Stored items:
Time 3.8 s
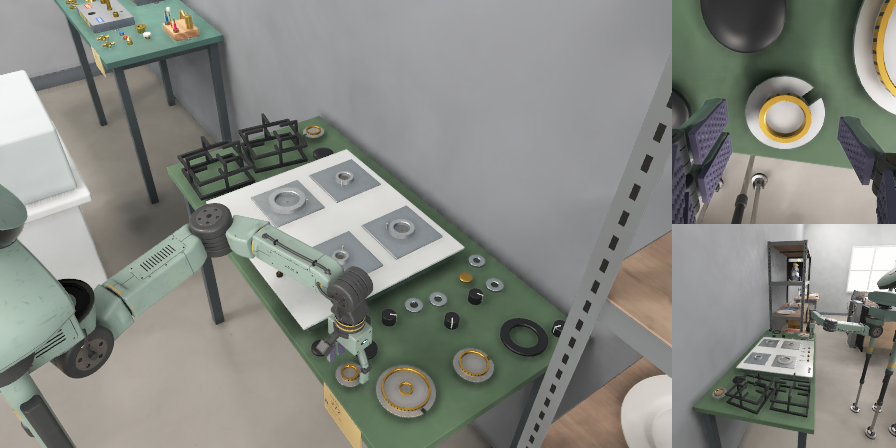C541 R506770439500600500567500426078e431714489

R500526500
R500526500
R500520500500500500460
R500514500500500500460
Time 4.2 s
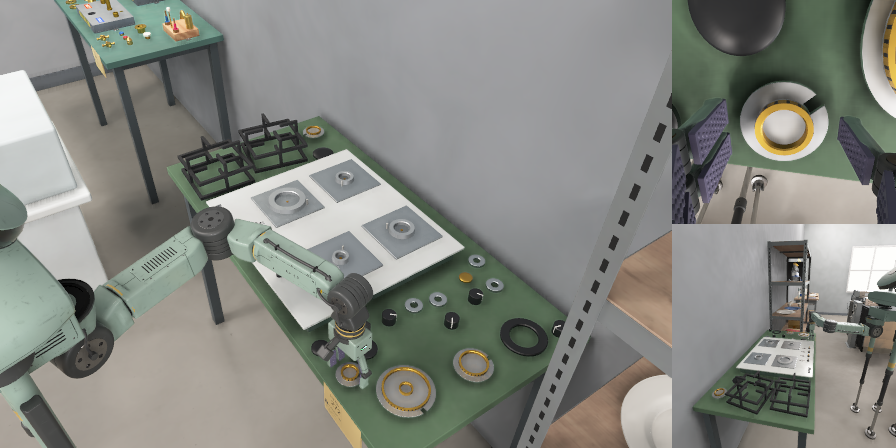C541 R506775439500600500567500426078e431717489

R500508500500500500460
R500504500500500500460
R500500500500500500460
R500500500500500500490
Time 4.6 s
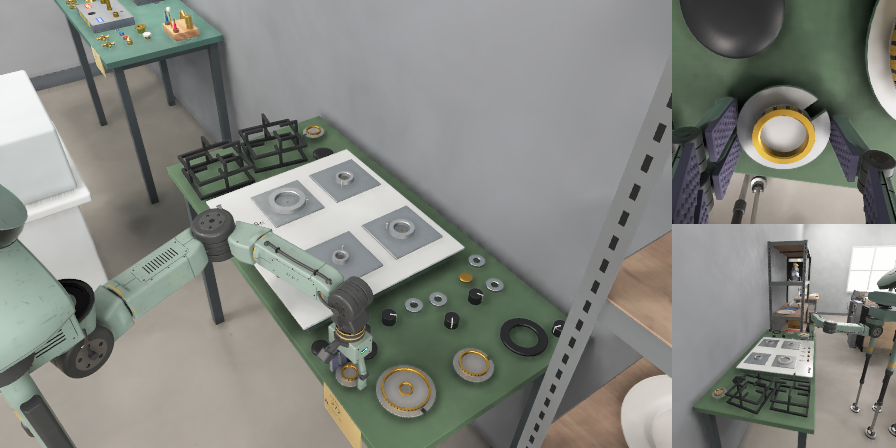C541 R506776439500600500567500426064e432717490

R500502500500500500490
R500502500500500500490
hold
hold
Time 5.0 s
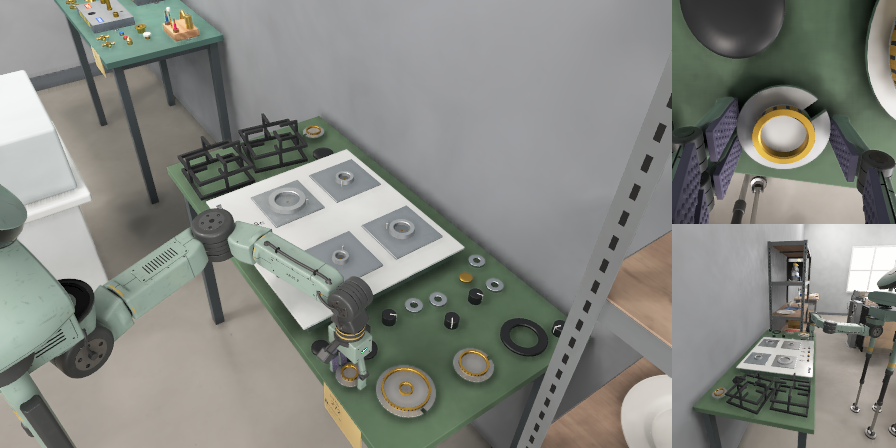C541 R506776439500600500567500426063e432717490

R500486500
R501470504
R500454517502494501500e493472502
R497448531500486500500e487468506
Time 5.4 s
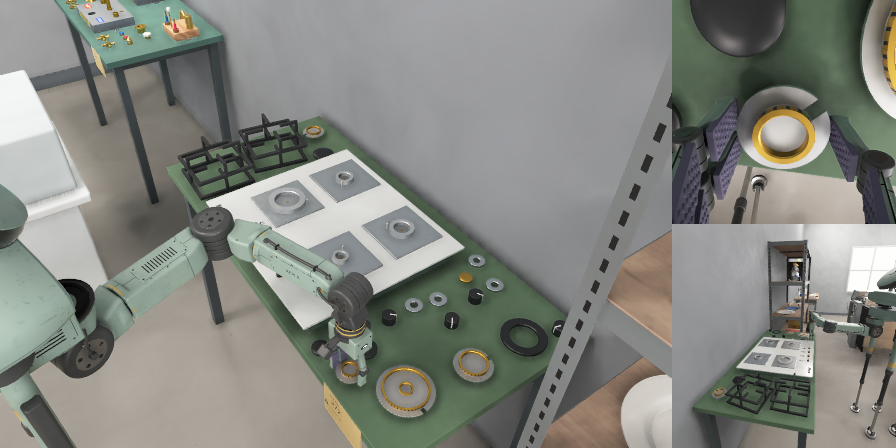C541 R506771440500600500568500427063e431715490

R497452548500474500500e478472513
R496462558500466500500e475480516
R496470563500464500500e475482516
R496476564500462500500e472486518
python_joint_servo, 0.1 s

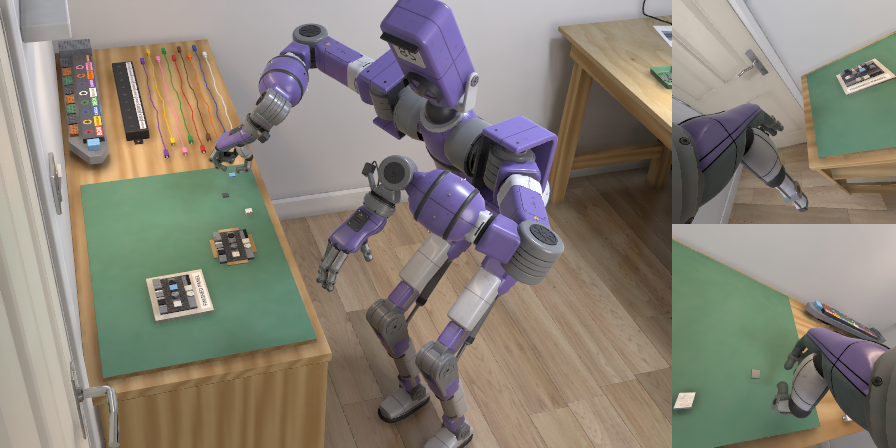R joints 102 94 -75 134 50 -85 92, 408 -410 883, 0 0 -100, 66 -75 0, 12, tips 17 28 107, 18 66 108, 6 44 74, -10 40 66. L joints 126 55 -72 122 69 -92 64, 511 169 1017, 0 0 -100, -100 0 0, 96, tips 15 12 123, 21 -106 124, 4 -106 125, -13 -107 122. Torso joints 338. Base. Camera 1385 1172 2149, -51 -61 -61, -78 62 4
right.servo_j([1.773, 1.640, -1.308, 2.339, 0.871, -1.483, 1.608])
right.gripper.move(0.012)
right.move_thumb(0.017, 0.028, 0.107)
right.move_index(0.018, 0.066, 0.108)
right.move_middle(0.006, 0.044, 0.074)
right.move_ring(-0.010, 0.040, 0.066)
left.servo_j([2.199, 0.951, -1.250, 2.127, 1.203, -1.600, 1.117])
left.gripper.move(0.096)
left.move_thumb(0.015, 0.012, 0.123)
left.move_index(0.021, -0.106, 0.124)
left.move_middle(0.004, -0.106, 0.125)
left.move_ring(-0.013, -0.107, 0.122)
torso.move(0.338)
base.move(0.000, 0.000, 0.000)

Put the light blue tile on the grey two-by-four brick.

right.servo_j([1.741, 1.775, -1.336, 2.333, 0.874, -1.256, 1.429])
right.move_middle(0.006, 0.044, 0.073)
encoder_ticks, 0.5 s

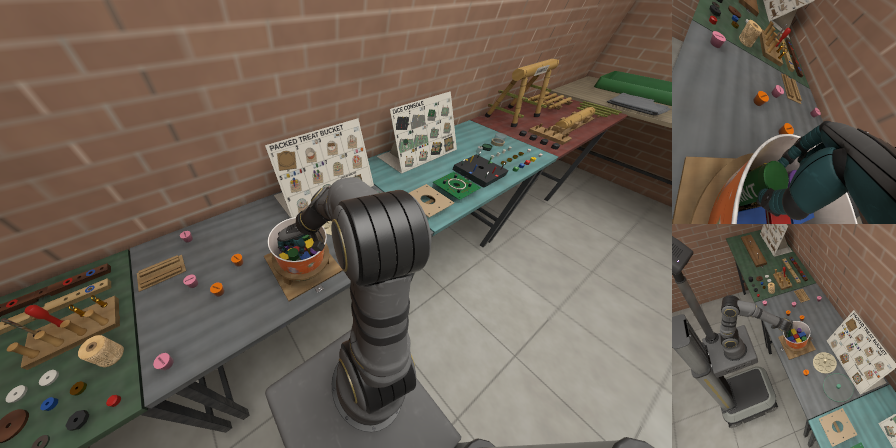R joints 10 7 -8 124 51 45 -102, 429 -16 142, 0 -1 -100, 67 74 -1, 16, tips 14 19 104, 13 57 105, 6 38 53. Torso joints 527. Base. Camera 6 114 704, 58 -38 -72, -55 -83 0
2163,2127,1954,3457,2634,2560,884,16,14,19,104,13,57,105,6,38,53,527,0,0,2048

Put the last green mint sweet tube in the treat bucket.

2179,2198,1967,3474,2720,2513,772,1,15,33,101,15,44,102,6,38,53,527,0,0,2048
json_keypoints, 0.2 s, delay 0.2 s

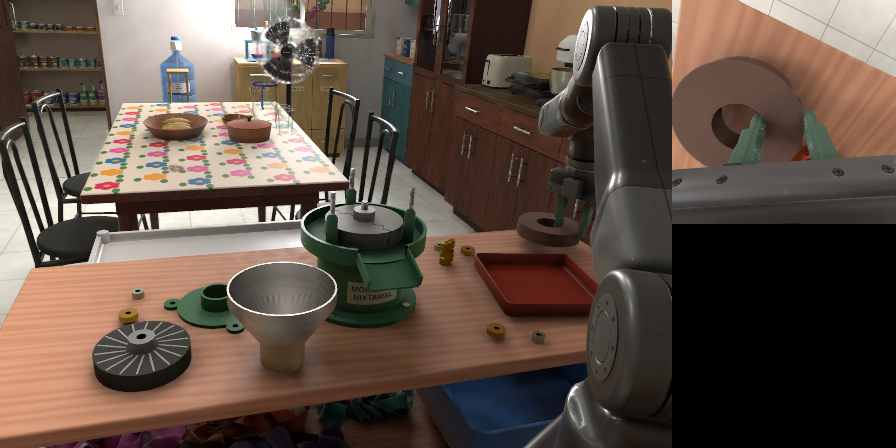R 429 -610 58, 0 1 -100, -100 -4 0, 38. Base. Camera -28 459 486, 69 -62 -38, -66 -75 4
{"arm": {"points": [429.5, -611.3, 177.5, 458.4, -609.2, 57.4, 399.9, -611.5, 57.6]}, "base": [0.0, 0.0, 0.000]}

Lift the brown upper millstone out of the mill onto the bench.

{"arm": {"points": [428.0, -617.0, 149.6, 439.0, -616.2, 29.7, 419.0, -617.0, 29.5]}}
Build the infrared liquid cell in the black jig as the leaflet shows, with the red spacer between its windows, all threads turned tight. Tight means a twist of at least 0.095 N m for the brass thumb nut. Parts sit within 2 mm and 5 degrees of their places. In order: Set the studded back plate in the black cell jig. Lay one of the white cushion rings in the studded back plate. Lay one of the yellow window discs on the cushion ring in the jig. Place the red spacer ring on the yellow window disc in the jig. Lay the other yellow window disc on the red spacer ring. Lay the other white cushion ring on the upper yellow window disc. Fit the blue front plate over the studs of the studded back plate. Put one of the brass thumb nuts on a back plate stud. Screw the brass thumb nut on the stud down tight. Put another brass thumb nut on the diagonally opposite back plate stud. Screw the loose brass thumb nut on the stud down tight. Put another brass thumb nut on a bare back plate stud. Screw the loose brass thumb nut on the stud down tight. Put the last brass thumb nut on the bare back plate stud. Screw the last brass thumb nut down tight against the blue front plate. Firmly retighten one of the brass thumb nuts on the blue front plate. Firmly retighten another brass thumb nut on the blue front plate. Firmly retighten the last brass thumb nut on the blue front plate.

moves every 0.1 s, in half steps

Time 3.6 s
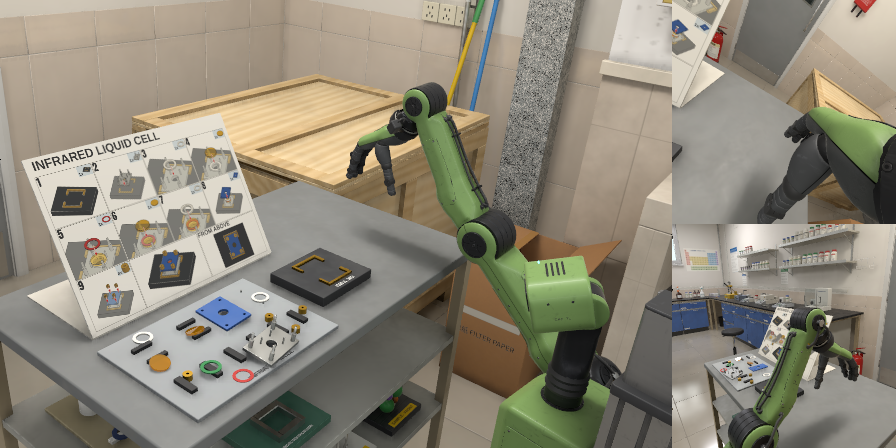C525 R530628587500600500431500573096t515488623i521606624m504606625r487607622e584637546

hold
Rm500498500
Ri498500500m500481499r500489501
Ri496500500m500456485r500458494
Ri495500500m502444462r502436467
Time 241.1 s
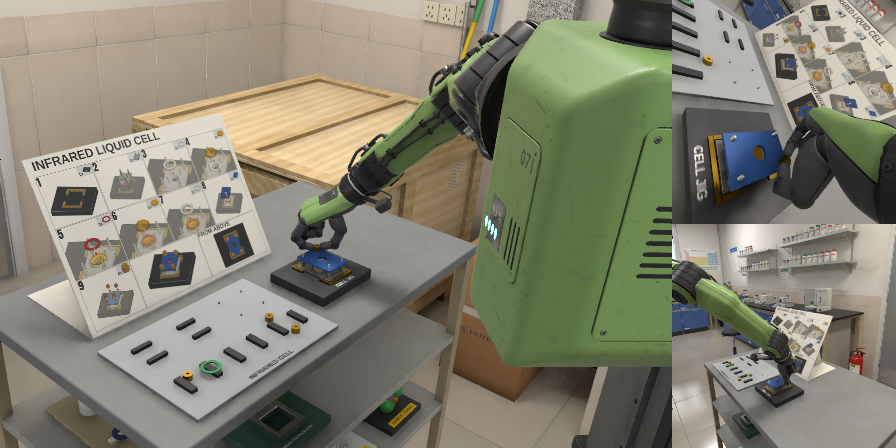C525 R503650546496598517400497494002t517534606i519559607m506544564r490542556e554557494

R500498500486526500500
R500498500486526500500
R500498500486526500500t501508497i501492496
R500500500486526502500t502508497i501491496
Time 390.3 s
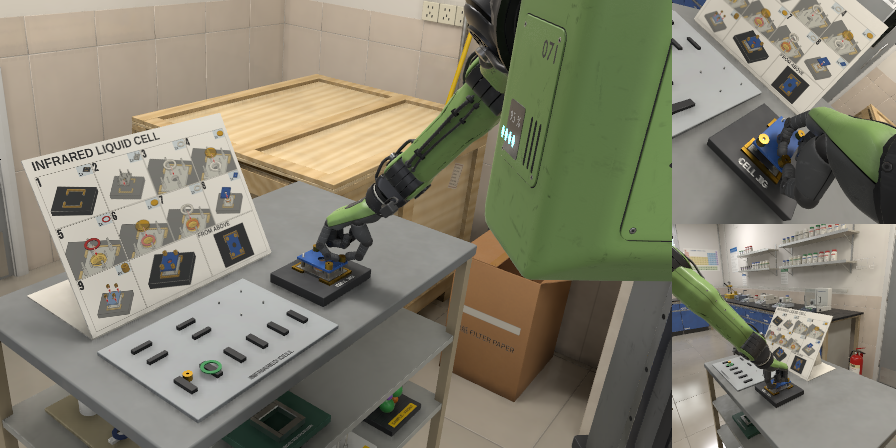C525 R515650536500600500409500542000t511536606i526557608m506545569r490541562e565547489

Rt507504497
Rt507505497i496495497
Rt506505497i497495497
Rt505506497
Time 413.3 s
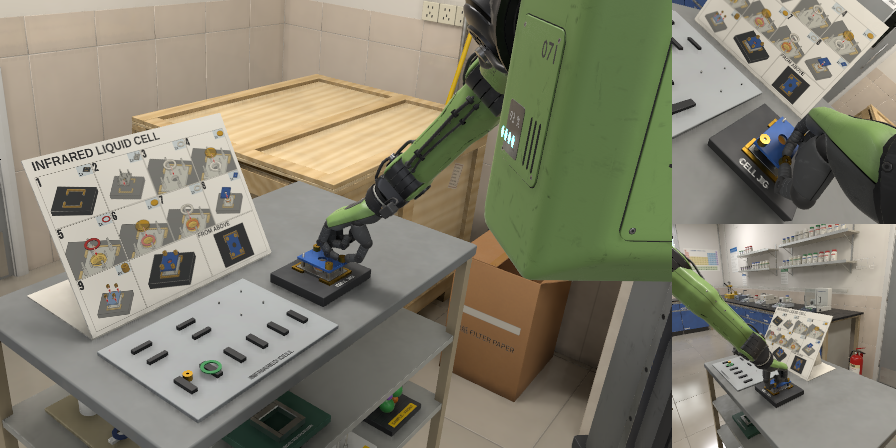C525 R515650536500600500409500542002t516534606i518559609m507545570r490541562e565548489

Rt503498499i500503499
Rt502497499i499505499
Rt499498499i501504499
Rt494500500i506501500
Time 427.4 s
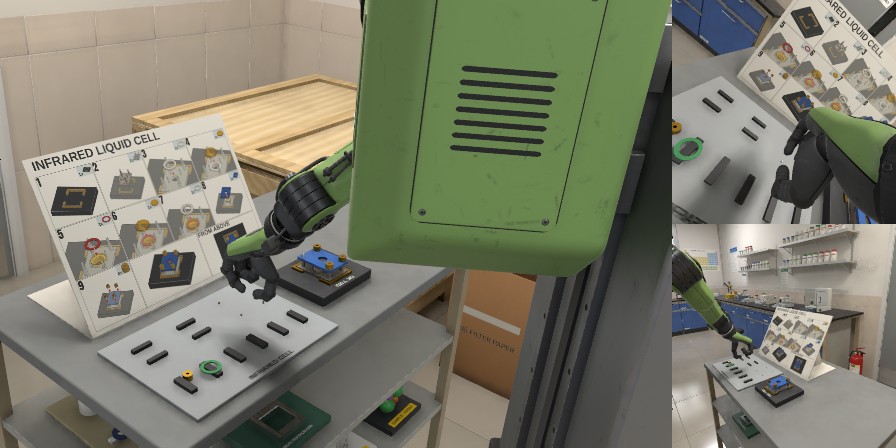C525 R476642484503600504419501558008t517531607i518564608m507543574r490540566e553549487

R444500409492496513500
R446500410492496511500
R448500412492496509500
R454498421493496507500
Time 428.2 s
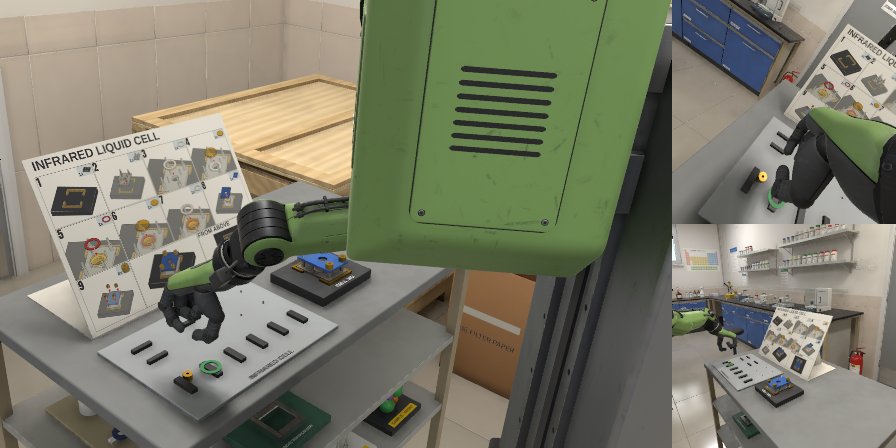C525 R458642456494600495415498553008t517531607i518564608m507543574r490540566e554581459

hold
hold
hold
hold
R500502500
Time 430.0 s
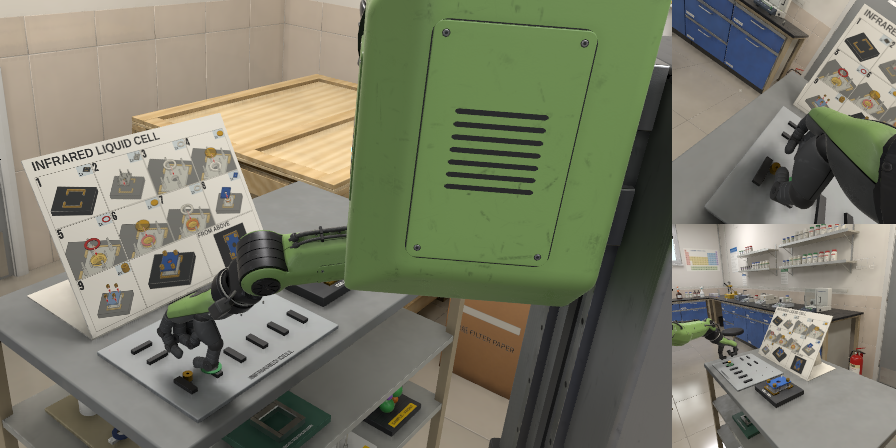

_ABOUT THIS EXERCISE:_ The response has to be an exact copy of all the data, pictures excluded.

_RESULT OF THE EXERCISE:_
Time 3.8 s
C541 R506770439500600500567500426078e431714489

R500526500
R500526500
R500520500500500500460
R500514500500500500460
Time 4.2 s
C541 R506775439500600500567500426078e431717489

R500508500500500500460
R500504500500500500460
R500500500500500500460
R500500500500500500490
Time 4.6 s
C541 R506776439500600500567500426064e432717490

R500502500500500500490
R500502500500500500490
hold
hold
Time 5.0 s
C541 R506776439500600500567500426063e432717490

R500486500
R501470504
R500454517502494501500e493472502
R497448531500486500500e487468506
Time 5.4 s
C541 R506771440500600500568500427063e431715490

R497452548500474500500e478472513
R496462558500466500500e475480516
R496470563500464500500e475482516
R496476564500462500500e472486518
python_joint_servo, 0.1 s

R joints 102 94 -75 134 50 -85 92, 408 -410 883, 0 0 -100, 66 -75 0, 12, tips 17 28 107, 18 66 108, 6 44 74, -10 40 66. L joints 126 55 -72 122 69 -92 64, 511 169 1017, 0 0 -100, -100 0 0, 96, tips 15 12 123, 21 -106 124, 4 -106 125, -13 -107 122. Torso joints 338. Base. Camera 1385 1172 2149, -51 -61 -61, -78 62 4
right.servo_j([1.773, 1.640, -1.308, 2.339, 0.871, -1.483, 1.608])
right.gripper.move(0.012)
right.move_thumb(0.017, 0.028, 0.107)
right.move_index(0.018, 0.066, 0.108)
right.move_middle(0.006, 0.044, 0.074)
right.move_ring(-0.010, 0.040, 0.066)
left.servo_j([2.199, 0.951, -1.250, 2.127, 1.203, -1.600, 1.117])
left.gripper.move(0.096)
left.move_thumb(0.015, 0.012, 0.123)
left.move_index(0.021, -0.106, 0.124)
left.move_middle(0.004, -0.106, 0.125)
left.move_ring(-0.013, -0.107, 0.122)
torso.move(0.338)
base.move(0.000, 0.000, 0.000)

Put the light blue tile on the grey two-by-four brick.

right.servo_j([1.741, 1.775, -1.336, 2.333, 0.874, -1.256, 1.429])
right.move_middle(0.006, 0.044, 0.073)
encoder_ticks, 0.5 s

R joints 10 7 -8 124 51 45 -102, 429 -16 142, 0 -1 -100, 67 74 -1, 16, tips 14 19 104, 13 57 105, 6 38 53. Torso joints 527. Base. Camera 6 114 704, 58 -38 -72, -55 -83 0
2163,2127,1954,3457,2634,2560,884,16,14,19,104,13,57,105,6,38,53,527,0,0,2048

Put the last green mint sweet tube in the treat bucket.

2179,2198,1967,3474,2720,2513,772,1,15,33,101,15,44,102,6,38,53,527,0,0,2048
json_keypoints, 0.2 s, delay 0.2 s

R 429 -610 58, 0 1 -100, -100 -4 0, 38. Base. Camera -28 459 486, 69 -62 -38, -66 -75 4
{"arm": {"points": [429.5, -611.3, 177.5, 458.4, -609.2, 57.4, 399.9, -611.5, 57.6]}, "base": [0.0, 0.0, 0.000]}

Lift the brown upper millstone out of the mill onto the bench.

{"arm": {"points": [428.0, -617.0, 149.6, 439.0, -616.2, 29.7, 419.0, -617.0, 29.5]}}
Build the infrared liquid cell in the black jig as the leaflet shows, with the red spacer between its windows, all threads turned tight. Tight means a twist of at least 0.095 N m for the brass thumb nut. Parts sit within 2 mm and 5 degrees of their places. In order: Set the studded back plate in the black cell jig. Lay one of the white cushion rings in the studded back plate. Lay one of the yellow window discs on the cushion ring in the jig. Place the red spacer ring on the yellow window disc in the jig. Lay the other yellow window disc on the red spacer ring. Lay the other white cushion ring on the upper yellow window disc. Fit the blue front plate over the studs of the studded back plate. Put one of the brass thumb nuts on a back plate stud. Screw the brass thumb nut on the stud down tight. Put another brass thumb nut on the diagonally opposite back plate stud. Screw the loose brass thumb nut on the stud down tight. Put another brass thumb nut on a bare back plate stud. Screw the loose brass thumb nut on the stud down tight. Put the last brass thumb nut on the bare back plate stud. Screw the last brass thumb nut down tight against the blue front plate. Firmly retighten one of the brass thumb nuts on the blue front plate. Firmly retighten another brass thumb nut on the blue front plate. Firmly retighten the last brass thumb nut on the blue front plate.

moves every 0.1 s, in half steps

Time 3.6 s
C525 R530628587500600500431500573096t515488623i521606624m504606625r487607622e584637546

hold
Rm500498500
Ri498500500m500481499r500489501
Ri496500500m500456485r500458494
Ri495500500m502444462r502436467
Time 241.1 s
C525 R503650546496598517400497494002t517534606i519559607m506544564r490542556e554557494

R500498500486526500500
R500498500486526500500
R500498500486526500500t501508497i501492496
R500500500486526502500t502508497i501491496
Time 390.3 s
C525 R515650536500600500409500542000t511536606i526557608m506545569r490541562e565547489

Rt507504497
Rt507505497i496495497
Rt506505497i497495497
Rt505506497
Time 413.3 s
C525 R515650536500600500409500542002t516534606i518559609m507545570r490541562e565548489

Rt503498499i500503499
Rt502497499i499505499
Rt499498499i501504499
Rt494500500i506501500
Time 427.4 s
C525 R476642484503600504419501558008t517531607i518564608m507543574r490540566e553549487

R444500409492496513500
R446500410492496511500
R448500412492496509500
R454498421493496507500
Time 428.2 s
C525 R458642456494600495415498553008t517531607i518564608m507543574r490540566e554581459

hold
hold
hold
hold
R500502500
Time 430.0 s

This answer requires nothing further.